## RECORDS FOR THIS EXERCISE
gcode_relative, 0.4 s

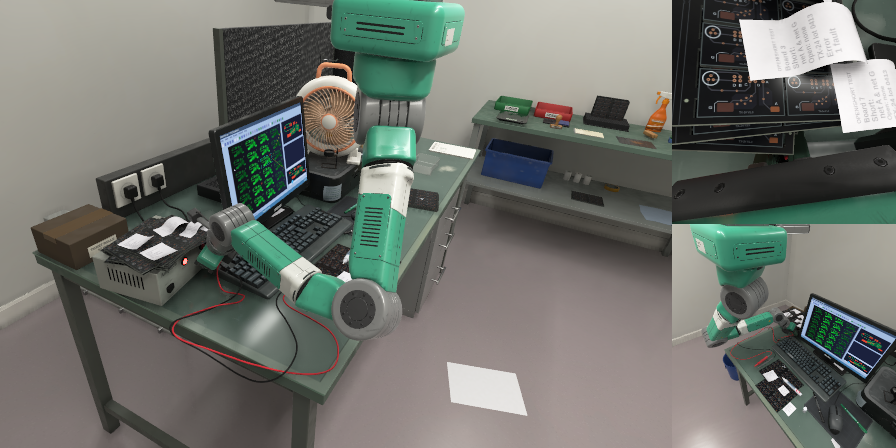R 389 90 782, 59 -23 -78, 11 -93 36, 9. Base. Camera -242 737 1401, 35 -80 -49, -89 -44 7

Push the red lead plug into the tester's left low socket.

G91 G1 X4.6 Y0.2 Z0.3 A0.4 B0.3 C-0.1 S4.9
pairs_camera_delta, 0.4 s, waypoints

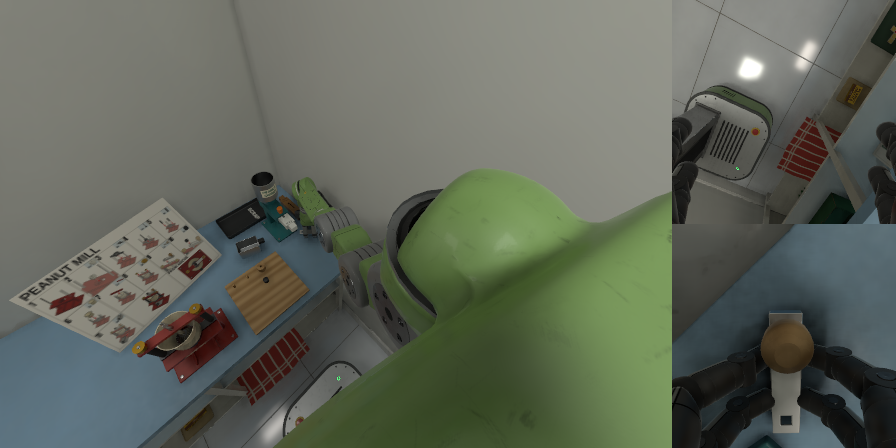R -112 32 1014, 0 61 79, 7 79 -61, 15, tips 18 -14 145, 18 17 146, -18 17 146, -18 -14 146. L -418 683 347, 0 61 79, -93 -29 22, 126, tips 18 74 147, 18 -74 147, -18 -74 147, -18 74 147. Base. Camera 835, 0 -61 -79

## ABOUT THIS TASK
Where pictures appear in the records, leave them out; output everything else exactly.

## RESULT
gcode_relative, 0.4 s

R 389 90 782, 59 -23 -78, 11 -93 36, 9. Base. Camera -242 737 1401, 35 -80 -49, -89 -44 7

Push the red lead plug into the tester's left low socket.

G91 G1 X4.6 Y0.2 Z0.3 A0.4 B0.3 C-0.1 S4.9
pairs_camera_delta, 0.4 s, waypoints

R -112 32 1014, 0 61 79, 7 79 -61, 15, tips 18 -14 145, 18 17 146, -18 17 146, -18 -14 146. L -418 683 347, 0 61 79, -93 -29 22, 126, tips 18 74 147, 18 -74 147, -18 -74 147, -18 74 147. Base. Camera 835, 0 -61 -79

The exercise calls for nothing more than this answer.